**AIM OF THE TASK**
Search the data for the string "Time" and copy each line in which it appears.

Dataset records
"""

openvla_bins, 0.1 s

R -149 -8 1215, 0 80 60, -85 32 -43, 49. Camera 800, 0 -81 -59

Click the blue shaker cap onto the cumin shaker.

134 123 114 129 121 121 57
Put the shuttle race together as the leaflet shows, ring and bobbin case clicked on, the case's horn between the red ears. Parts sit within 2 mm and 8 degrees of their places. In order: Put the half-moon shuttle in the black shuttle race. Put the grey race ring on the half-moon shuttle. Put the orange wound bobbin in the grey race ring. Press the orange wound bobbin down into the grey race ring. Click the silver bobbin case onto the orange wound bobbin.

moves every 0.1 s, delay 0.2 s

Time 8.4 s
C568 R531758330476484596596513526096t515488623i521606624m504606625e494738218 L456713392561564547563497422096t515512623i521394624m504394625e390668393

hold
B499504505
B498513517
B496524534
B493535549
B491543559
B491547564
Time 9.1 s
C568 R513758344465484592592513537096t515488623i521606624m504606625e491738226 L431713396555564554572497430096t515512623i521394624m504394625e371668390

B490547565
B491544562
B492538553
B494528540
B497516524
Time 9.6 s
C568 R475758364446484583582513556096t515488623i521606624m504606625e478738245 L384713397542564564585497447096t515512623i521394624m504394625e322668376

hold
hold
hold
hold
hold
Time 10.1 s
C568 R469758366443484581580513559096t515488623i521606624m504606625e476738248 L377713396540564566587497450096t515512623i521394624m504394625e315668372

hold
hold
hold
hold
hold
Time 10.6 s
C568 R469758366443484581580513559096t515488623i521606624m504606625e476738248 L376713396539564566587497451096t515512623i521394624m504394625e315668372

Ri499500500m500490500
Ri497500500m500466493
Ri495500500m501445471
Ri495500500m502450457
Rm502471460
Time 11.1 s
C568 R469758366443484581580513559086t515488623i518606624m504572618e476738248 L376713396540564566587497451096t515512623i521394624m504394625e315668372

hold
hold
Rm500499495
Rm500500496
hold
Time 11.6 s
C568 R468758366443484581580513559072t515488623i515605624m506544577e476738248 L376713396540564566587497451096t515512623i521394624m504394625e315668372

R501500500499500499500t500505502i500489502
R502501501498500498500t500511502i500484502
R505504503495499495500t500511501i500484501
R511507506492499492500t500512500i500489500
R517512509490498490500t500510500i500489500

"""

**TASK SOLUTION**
Time 8.4 s
Time 9.1 s
Time 9.6 s
Time 10.1 s
Time 10.6 s
Time 11.1 s
Time 11.6 s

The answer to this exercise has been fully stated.